OFSTED

(2 Posts)
Gemziewooo Wed 18-Sep-13 16:42:46

Hi does anyone know what sort of questions ofsted ask kitchen staff at nurseries? theres been an incident where a member of staff have given a child milk when they are allergic to milk?? so management think ofsted might come into kitchen?? please. am th cook and just want to prepare myself

Hi not an inspector but owner/manager, with 2 recent outstandings so am familiar with new inspection criteria.

I am presuming if management thinks Ofsted coming that the parent has complained? or the allergy had a significant medical effect on the child?

What will happen if this is the case is a complete re-inspection of all areas this is what happens now rather than an investigation regarding the particular incident.
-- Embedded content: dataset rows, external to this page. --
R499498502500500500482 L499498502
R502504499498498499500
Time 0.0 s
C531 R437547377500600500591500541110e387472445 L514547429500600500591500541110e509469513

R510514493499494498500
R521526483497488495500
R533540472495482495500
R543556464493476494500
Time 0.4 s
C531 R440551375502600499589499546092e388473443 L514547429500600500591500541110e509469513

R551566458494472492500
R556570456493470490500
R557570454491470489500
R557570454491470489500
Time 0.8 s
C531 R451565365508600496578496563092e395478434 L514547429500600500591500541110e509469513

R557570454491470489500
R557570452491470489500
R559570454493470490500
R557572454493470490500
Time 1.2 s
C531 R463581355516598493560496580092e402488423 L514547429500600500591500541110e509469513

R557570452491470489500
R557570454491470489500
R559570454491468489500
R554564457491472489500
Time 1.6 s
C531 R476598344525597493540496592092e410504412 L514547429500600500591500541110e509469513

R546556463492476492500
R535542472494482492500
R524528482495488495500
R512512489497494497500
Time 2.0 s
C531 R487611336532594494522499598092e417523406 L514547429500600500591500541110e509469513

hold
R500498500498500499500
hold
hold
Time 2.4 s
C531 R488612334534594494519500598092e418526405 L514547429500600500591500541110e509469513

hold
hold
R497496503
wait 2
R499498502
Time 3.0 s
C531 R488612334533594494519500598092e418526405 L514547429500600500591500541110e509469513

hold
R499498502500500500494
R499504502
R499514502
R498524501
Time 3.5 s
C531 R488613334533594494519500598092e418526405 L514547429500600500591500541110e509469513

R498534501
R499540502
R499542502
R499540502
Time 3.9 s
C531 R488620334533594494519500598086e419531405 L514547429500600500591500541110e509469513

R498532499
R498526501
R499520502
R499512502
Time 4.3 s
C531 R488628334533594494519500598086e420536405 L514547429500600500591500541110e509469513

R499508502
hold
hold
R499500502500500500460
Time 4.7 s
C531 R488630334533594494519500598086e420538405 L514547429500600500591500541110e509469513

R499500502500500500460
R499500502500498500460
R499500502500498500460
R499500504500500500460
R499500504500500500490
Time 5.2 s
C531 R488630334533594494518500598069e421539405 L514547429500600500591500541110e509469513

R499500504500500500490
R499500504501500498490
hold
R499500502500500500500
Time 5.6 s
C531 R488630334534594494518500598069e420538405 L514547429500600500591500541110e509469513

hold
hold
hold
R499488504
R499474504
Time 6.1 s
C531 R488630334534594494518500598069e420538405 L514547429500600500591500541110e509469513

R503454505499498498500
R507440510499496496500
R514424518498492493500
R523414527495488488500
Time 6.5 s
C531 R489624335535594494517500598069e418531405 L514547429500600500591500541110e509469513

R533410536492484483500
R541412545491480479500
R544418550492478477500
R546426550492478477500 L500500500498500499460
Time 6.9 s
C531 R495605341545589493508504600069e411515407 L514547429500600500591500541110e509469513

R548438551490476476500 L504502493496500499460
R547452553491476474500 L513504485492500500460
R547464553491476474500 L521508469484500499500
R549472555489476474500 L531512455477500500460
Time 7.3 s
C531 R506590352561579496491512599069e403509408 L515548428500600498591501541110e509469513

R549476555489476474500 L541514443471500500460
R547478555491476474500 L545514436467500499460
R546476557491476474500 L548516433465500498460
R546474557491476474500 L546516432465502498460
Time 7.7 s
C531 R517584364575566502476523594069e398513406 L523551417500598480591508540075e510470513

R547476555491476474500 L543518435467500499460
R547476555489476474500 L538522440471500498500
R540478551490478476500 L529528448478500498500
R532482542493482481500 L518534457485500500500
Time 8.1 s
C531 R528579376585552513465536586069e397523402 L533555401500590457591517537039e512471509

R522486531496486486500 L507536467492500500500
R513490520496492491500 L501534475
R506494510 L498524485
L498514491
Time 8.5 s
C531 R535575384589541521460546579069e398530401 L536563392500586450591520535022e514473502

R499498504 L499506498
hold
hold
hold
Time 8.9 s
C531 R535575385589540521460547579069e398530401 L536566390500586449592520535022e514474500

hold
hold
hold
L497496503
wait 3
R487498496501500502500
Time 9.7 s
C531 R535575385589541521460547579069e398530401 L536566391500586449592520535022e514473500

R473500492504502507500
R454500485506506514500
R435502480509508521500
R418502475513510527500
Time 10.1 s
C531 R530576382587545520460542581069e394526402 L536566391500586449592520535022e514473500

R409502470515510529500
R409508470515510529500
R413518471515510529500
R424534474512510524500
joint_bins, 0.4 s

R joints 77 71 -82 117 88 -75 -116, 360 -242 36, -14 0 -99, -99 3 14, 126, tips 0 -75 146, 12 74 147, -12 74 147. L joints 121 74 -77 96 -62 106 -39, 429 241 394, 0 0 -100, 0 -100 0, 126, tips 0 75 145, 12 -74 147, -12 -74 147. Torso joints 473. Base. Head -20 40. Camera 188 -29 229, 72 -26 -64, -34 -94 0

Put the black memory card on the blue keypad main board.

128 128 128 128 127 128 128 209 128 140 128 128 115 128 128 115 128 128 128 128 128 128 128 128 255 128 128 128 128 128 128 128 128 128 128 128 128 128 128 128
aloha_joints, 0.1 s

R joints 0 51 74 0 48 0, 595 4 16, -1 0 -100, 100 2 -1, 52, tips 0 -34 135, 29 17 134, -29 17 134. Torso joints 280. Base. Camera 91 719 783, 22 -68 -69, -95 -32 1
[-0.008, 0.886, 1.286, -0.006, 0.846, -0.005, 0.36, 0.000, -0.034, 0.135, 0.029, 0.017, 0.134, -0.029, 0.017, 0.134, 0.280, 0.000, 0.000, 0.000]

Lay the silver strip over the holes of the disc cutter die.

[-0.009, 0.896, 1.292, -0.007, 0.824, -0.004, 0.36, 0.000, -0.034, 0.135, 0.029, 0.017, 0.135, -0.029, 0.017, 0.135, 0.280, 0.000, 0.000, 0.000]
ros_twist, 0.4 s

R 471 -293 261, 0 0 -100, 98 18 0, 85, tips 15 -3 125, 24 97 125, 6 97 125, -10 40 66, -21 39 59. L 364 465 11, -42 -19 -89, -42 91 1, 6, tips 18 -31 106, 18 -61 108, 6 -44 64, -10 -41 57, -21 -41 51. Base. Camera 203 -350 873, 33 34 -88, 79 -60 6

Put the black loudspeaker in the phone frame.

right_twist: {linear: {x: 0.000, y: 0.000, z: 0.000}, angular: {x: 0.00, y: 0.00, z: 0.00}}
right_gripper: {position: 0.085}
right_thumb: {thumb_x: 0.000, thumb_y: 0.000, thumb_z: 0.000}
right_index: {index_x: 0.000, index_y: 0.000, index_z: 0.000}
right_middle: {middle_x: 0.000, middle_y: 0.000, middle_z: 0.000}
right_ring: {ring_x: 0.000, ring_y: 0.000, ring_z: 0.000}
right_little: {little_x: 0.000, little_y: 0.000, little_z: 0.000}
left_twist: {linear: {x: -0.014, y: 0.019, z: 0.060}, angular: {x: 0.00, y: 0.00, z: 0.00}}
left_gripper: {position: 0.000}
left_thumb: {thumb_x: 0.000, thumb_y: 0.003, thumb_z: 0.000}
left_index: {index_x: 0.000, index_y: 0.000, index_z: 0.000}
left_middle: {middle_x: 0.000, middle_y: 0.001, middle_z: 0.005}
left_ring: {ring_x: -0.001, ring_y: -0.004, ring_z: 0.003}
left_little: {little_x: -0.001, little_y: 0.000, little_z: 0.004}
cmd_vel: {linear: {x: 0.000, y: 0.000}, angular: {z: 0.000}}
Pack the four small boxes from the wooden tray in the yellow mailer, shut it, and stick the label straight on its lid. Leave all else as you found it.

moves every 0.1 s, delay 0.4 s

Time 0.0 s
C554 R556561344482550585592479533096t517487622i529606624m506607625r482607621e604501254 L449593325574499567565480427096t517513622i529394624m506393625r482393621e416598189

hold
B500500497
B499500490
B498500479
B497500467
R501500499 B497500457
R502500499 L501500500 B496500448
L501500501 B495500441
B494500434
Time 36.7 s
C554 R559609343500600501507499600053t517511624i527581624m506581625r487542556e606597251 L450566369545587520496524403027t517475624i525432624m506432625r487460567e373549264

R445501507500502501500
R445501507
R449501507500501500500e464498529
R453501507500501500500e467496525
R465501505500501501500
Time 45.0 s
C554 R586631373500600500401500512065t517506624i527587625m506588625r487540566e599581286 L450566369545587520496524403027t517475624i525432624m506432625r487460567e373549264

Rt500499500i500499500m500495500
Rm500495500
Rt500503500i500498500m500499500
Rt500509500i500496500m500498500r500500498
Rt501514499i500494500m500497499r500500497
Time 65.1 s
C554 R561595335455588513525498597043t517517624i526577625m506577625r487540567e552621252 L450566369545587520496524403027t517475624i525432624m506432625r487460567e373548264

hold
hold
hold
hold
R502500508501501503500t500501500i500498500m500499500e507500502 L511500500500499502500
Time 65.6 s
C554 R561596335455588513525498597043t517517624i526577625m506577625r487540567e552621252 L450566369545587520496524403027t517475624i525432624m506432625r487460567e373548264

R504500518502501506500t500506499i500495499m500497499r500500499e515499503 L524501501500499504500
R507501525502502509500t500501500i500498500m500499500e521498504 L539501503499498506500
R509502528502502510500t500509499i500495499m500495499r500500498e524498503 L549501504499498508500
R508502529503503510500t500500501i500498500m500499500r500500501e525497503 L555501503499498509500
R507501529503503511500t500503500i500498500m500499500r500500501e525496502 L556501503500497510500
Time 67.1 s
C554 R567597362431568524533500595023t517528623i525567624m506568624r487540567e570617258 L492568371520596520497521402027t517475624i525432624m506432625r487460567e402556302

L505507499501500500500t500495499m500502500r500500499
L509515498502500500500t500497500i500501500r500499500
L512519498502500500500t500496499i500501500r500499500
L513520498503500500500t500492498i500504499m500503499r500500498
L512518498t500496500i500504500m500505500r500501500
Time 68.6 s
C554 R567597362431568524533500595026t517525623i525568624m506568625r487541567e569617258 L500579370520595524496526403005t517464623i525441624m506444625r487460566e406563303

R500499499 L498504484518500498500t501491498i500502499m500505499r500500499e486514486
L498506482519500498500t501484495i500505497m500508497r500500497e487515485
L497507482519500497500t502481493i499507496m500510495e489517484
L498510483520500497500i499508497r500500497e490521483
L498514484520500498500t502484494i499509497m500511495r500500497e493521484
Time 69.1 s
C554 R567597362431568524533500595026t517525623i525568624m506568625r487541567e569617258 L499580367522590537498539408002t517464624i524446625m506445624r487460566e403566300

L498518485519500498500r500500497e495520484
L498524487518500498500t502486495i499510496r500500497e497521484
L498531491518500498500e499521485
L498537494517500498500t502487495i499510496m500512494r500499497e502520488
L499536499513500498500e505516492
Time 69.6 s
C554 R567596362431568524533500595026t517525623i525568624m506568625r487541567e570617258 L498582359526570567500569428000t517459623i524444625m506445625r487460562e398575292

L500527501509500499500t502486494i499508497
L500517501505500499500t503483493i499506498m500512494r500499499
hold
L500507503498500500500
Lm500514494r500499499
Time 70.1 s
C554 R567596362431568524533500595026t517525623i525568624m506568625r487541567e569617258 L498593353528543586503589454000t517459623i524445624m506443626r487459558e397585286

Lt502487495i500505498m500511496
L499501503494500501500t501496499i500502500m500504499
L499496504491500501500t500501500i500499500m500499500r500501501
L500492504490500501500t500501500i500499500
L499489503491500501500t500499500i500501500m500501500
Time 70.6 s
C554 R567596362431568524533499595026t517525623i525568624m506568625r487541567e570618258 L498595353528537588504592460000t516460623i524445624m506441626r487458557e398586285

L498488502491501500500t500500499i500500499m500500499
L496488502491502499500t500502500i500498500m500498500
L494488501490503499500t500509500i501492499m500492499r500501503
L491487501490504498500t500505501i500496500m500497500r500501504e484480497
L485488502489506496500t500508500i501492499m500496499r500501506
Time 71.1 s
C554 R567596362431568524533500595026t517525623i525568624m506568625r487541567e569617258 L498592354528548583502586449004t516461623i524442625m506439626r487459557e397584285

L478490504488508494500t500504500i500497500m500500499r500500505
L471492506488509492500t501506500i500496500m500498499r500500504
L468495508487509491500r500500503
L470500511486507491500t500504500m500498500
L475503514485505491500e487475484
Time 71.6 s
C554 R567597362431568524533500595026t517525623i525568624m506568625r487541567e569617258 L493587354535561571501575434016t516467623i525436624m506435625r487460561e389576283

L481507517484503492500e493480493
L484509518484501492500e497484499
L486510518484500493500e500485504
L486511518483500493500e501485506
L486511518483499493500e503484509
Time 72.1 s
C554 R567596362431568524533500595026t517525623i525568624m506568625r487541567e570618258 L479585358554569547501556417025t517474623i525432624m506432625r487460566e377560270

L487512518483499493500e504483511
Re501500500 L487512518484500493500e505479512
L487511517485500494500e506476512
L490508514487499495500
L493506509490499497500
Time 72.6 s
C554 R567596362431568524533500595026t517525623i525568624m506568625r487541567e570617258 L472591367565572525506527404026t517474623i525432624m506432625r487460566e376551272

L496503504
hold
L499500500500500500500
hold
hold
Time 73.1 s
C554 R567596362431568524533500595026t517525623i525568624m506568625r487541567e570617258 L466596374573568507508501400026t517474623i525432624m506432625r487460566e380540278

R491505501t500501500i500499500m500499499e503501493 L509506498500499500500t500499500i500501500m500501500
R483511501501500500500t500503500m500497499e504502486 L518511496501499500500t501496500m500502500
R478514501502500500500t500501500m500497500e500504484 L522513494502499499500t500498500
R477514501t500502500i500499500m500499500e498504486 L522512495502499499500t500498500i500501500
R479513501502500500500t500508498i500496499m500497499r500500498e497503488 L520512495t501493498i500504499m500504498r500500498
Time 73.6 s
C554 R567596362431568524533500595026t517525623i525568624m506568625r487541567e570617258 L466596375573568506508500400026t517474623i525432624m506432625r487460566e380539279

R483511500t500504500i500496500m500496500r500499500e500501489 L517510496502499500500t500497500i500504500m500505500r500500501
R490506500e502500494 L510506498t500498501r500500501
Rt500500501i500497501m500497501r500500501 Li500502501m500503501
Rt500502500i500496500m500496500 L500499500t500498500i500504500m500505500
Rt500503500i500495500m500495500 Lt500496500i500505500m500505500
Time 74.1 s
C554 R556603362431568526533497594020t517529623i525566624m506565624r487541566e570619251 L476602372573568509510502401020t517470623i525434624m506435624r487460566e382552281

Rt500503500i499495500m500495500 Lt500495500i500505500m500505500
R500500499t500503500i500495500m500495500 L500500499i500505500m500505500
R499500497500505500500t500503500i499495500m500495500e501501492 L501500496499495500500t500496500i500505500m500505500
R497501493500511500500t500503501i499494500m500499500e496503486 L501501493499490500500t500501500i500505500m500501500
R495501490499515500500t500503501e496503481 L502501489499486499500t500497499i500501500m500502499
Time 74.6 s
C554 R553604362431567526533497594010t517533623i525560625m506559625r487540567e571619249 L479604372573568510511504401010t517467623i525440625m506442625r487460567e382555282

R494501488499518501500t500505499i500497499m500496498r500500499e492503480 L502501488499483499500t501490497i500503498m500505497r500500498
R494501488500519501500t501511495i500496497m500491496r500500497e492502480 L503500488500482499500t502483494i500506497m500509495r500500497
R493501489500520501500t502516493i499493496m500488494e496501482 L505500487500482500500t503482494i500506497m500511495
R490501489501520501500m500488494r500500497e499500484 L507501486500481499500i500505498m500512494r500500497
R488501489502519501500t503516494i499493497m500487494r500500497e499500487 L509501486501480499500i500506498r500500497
I would expect that the inspection will take particular note of control measures within the setting and what measures you take to prevent this type of incident occurring particularly around staying safe and health and safety.

As a basic you should have in place a daily risk assessment detailing the children attending with allergies, the kitchen (your area) should have an allergy/intolerance/foods forbidden for religious reasons list, ours is renewed monthly or when a new child starts, this should be checked prior to prepping each meal/snack and control measures for separate cooking of foodstuffs and cross contamination taken into account by cook, for example our cook has different pans/trays and coloured utensils for vegetarian/allergy/hallal etc so they never come into contact.

The management team and room staff / keyworkers should be sharing info with you each day/session as they are working directly with the children, do they have a daily diary listing those key points mentioned and do the staff pass on this info when ordering food/snacks? each staff member in the room working directly with the children should be signing each session to ensure they have read and understood who can and can't have what.

It sounds like the member of staff that gave the milk didn't know of the allergy? if this is the case then communication within the setting is poor and needs to be addressed to prevent any other incidents, management need to document how they have addressed this to show inspector should they call, would it be possible to have a notice board / chalk board as a visual reminder in the room / dining hall as another reminder?.

For what it's worth I have never had an inspector look in the kitchen, our cook was more than niffed as the inspector said they would pop in to have a chat but didn't in the end, what they will look at is safety, communication, sharing information and effective safeguards in my opinion it is managements responsibility to ensure this is happening, and staff responsibility to ensure that procedures are followed to the letter and to inform management if they are not effective or to suggest new / better procedures.

I am surprised that this has happened staff should know their children inside out and back to front, if this is not the case then again management need to address this allergy's can be life threatening and is a pretty much a basic with regard to childcare and sharing information with parents.

Did the staff member say how it happened?